Case Study:

Precision Manipulation

World first simultaneous dual stroker operation

Country:
Norway
Year:
2021
Technologies:
PrecisionStroker, PrecisionDimpler

Innovative single trip valve lockout of a malfunctioned subsurface safety valve enables subsequent intervention operations and well production restored.

  • High precision valve component manipulation
  • Single run-in-hole e-line deployed intervention solution

Challenge

The client had a well which was shut in due to a malfunctioning tubing retrievable sub surface safety valve (TRSSSV), with attempts to lock open (lock out) the valve proving unsuccessful. Aside from wanting to get the well back on production, the client also wished to carry out a subsequent reservoir saturation logging program, both requiring the opening and secure lockout of the TRSSSV.

The TRSSSV in this specific well utilized a flapper valve design with a power spring mechanism keeping its flow tube clear of a spring-hinged flapper valve positioned below, in turn rendering the valve normally closed. The flapper valve is opened using hydraulic pressure via control lines activated from surface that drive a rod piston and the flow tube down, compressingthe power spring, pushing the flapper valve open, and bringing the flow tube to rest across the flapper section – providing unhindered well production flow as well as tool access into or out of the well.

The integral lock out mechanism of the TRSSSV was failing, resulting in the flapper valve returning to the closed position over time. The client challenged several service companies to propose a remedial solution, one that would provide secure TRSSSV lock out, hence enabling the safe execution of the subsequent intervention work and the well to be safely put back onto production.
 

SOLUTION

The proposed solution from Altus was to engineer a simultaneously operated dual stroker e-line toolstring configuration – firstly to fully open the valve, secondly to securely lock it in that position.

- The upper stroker would provide the axial force and stroke distance required to push the flowtube down to fully open the TRSSSV and hold it there until “locked”. Access to push the flowtube would be achieved through an innovative activation sleeve and collet assembly attached to the expander/dimple tool.

- The lower stroker would then be used to activate an expander/dimple tool to permanently deform the flowtube and the integral lock out sleeve, hence securing them in place – in doing so permanently locking the TRSSSV in the “open” position.

Carrying this out as a single trip operation would ensure the dimpling lock out of the flow tube occurred only with the flow tube in the exact required “valve open” position. Individual communication & control and power sharing of both strokers enabled this, maintained throughout the operation using two surface computers in a master/slave configuration.
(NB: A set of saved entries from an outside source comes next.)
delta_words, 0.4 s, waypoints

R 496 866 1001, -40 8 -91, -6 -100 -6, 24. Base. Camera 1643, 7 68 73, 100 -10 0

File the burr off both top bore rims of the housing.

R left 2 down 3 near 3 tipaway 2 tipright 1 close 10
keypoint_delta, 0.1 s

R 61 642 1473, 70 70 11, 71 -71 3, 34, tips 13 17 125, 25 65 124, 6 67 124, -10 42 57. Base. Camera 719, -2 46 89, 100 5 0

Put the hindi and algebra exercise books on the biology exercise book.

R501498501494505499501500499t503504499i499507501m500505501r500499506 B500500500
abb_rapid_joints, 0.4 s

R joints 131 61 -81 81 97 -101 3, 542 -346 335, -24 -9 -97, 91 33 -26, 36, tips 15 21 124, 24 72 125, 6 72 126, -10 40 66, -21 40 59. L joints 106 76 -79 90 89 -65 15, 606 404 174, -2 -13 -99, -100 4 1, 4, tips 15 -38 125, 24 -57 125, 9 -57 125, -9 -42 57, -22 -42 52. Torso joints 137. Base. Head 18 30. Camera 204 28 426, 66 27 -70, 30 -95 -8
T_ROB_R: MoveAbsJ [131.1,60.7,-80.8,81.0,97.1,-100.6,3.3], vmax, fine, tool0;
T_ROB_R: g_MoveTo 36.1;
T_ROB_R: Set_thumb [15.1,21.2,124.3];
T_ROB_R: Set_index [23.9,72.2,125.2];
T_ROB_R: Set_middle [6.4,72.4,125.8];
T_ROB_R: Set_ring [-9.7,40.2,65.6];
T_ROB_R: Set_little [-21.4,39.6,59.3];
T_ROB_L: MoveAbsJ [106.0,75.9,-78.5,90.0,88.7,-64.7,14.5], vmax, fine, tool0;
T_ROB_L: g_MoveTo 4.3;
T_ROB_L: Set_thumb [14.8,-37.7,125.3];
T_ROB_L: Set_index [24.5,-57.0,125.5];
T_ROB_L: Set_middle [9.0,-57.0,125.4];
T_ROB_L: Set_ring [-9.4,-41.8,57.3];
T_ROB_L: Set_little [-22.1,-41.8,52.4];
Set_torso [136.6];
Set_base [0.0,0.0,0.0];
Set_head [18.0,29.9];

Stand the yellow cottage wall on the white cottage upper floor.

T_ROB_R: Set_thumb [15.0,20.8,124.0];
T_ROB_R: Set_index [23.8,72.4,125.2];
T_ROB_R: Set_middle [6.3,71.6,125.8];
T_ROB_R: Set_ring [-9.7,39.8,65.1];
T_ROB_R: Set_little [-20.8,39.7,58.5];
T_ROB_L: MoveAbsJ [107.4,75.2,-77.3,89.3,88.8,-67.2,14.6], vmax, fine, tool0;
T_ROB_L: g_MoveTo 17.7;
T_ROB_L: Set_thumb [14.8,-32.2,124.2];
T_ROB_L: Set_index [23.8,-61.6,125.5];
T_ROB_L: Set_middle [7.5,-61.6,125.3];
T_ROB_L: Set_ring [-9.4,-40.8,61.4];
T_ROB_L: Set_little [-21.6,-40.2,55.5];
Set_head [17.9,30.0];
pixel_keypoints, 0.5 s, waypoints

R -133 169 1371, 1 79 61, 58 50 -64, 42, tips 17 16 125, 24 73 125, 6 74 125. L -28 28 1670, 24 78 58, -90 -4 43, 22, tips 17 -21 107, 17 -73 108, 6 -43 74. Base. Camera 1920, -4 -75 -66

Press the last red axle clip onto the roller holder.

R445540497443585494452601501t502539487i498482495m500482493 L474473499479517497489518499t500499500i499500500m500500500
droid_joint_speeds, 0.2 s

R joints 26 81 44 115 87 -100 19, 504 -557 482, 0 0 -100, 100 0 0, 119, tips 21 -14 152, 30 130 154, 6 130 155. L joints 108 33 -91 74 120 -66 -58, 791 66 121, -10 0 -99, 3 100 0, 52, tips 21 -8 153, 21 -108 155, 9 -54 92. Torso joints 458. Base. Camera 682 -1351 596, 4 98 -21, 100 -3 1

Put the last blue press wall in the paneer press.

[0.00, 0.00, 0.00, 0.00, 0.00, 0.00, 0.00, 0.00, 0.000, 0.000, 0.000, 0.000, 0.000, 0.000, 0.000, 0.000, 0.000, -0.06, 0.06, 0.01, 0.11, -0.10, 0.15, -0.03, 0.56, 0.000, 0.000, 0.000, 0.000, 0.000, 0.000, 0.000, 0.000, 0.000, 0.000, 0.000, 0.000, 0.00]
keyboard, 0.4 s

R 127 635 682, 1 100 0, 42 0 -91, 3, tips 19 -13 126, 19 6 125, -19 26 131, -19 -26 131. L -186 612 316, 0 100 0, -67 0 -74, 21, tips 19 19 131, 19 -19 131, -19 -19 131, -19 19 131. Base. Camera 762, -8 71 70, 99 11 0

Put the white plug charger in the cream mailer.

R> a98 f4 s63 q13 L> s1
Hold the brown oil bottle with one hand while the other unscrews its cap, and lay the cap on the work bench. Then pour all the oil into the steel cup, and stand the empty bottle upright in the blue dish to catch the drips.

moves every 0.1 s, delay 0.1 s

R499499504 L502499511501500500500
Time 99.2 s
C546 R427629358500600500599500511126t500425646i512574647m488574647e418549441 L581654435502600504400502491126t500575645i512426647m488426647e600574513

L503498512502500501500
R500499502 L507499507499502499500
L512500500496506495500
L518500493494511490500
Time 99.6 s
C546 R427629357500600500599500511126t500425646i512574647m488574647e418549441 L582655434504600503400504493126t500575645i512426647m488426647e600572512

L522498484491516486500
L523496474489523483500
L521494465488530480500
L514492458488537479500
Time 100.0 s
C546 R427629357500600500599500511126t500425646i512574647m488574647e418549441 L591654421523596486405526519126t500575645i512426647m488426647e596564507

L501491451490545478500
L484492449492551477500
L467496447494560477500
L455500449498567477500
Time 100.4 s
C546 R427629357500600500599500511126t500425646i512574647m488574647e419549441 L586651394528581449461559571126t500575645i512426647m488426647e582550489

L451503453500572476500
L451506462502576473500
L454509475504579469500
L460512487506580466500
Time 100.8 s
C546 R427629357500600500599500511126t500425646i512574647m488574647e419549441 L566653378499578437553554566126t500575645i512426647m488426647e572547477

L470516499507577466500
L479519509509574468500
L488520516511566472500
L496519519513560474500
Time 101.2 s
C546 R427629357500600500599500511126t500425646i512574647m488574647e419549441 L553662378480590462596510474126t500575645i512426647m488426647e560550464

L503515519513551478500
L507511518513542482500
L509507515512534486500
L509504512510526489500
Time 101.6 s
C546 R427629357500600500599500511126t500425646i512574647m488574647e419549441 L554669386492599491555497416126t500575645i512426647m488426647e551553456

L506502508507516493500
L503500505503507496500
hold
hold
A NOGO with shear pins was attached to the lower stroker to ensure a controlled tag and land-off on a chamfer within the TRSSSV. Once landed, the upper stroker was anchored in the tubing and a phased stroke sequence initiated: to shear the NOGO pins; to move the activation sleeve to expand the collet; to shear the collet pins and move the TRSSV flow tube and lock sleeve down. While held in that position, the lower stroker was then activated to conduct the dimpling phase of the operation. Default fails safe functions of the two strokers and dimple tool would ensure the stroker would un-anchor and the dimple tool collapse in the case of loss of power to the toolstring.

It also was important that the solution would not hinder any subsequent wellbore access, nor the installation of an e-line retrievable subsurface safety valve insert once the intervention was completed. This was ensured by the inherent eight segment dimple tool design which prevents any ovalisation of the flow tube during deformation – something that could lead to a reduction in the original ID of the valve, hence limiting further well accessibility.
 


RESULTS

The specified stroke force and distance requirements to shift the TRSSSV into the open position were known, applied, and measured by the upper stroker. The pre-determined stroke and force required from the lower stroker to expand the dimple tool and deform the flow tube to the pre-requisite extent was applied and measured. Force and distance limits for each stroker were set accordingly to ensure precise positioning during all phases and no inadvertent forces were encountered.

Some initial e-line runs were also carried out as part of the overall operation, namely a broach and a brush for cleaning possible scale accumulation. The NOGO to be used in the dimpling operation was included in the brush run to verify accessibility to the required TRSSSV chamfer HUD. A camara was also run pre and post operation to visually confirm the valve status.

Following the successful lockout, the required diagnostic logging was completed, a straddle deployed to hold a wireline retrievable subsurface safety valve, and the well brought back into production.